现场报有一个功能走不下去,后台日志报错:java.sql.SQLException: ORA-01591: 锁被未决分布式事务处理 657.7.39336 持有。
解决方案:
rollback force '657.7.39336';--执行可能会比较慢
执行完成后,查询DBA_2PC_PENDING,
select * from DBA_2PC_PENDING s where s.local_tran_id='657.7.39336';
657.7.39336 SP4GD.a6dfea73.657.7.39336forced rollback no 2015-6-17 5:28:05 2015-6-17 10:44:33 2015-6-17 5:28:05 oracle UNKNOWN SCDB02 LCA_ZC 14456764049772
或者
delete from sys.pending_trans$ where local_tran_id = '657.7.39336';
delete from sys.pending_sessions$ where local_tran_id = '657.7.39336';
delete from sys.pending_sub_sessions$ where local_tran_id ='657.7.39336';
commit;
Commit force '657.7.39336'
exec dbms_transaction.purge_lost_db_entry('657.7.39336');
DBA_2PC_PENDING
describes distributed transactions awaiting recovery.描述等待恢复的分布式事务。
LOCAL_TRAN_ID String of form: n.n.n; n is a number
GLOBAL_TRAN_ID Globally unique transaction ID
STATE Collecting, prepared, committed, forced commit, or forced rollback
MIXED YES indicates part of the transaction committed and part rolled back
ADVICE C for commit, R for rollback, else NULL
TRAN_COMMENT Text for commit work comment text
FAIL_TIME Value of SYSDATE when the row was inserted (transaction or system recovery)
FORCE_TIME Time of manual force decision (null if not forced locally)
RETRY_TIME Time automatic recovery (RECO) last tried to recover the transaction
OS_USER Operating system-specific name for the end-user
OS_TERMINAL Operating system-specific name for the end-user terminal
HOST Name of the host machine for the end-user
DB_USER Oracle user name of the end-user at the topmost database
COMMIT# Global commit number for committed transactions
这个错误是什么意思呢?
[oracle@standby ~]$ oerr ora 01591
01591, 00000, "lock held by in-doubt distributed transaction %s"

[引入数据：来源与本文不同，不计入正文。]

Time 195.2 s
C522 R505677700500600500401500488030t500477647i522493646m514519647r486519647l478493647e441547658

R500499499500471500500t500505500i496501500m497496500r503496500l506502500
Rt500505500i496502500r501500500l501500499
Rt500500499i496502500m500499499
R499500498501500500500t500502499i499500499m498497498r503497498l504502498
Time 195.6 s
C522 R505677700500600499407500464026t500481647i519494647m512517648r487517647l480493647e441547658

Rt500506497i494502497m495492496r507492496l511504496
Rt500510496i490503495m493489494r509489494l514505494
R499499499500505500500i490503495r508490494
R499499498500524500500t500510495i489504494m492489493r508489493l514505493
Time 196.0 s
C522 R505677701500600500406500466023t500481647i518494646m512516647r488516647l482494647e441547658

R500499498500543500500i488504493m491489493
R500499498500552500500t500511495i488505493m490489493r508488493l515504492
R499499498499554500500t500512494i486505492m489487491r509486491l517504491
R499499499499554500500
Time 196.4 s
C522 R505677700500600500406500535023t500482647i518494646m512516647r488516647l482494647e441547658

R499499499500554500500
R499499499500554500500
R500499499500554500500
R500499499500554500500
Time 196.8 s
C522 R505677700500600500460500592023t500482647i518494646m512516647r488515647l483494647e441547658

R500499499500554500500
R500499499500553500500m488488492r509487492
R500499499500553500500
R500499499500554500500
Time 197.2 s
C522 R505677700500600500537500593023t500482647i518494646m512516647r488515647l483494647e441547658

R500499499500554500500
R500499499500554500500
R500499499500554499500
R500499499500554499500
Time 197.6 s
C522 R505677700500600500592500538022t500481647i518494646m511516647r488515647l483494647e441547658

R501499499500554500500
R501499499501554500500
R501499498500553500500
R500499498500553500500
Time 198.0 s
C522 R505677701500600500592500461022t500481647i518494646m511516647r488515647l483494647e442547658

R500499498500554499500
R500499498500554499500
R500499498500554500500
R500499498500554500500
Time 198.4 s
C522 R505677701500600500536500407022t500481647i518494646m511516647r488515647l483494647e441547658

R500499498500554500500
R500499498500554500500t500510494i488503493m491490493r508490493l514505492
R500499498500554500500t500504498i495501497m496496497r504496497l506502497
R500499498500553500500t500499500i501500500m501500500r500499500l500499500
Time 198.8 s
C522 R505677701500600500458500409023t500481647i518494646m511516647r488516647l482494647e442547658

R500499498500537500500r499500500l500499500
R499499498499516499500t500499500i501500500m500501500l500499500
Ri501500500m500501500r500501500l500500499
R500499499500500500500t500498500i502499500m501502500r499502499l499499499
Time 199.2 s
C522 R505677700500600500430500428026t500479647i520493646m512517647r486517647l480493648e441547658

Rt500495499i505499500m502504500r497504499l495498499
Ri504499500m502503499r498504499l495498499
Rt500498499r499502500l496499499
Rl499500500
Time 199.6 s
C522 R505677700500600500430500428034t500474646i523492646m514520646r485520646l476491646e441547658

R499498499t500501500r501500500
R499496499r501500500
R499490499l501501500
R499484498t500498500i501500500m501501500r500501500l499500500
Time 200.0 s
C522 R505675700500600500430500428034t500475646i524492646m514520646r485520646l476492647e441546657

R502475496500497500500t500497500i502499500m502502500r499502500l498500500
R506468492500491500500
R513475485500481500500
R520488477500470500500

// *Cause: Trying to access resource that is locked by a dead two-phase commit
// transaction that is in prepared state.
// *Action: DBA should query the pending_trans$ and related tables, and attempt
// to repair network connection(s) to coordinator and commit point.
// If timely repair is not possible, DBA should contact DBA at commit
// point if known or end user for correct outcome, or use heuristic
// default if given to issue a heuristic commit or abort command to
// finalize the local portion of the distributed transaction.
下面简单介绍一下分布式事务。
分布式事务,简单来说,是指一个事务在本地和远程执行,本地需要等待确认远程的事务结束后,进行下一步本地的操作。如通过dblink update远程数据库的一行记录,如果在执行过程中网络异常,或者其他事件导致本地数据库无法得知远程数据库的执行情况,此时就会发生in doublt的报错。此时需要dba介入,且需要分多种情况进行处理。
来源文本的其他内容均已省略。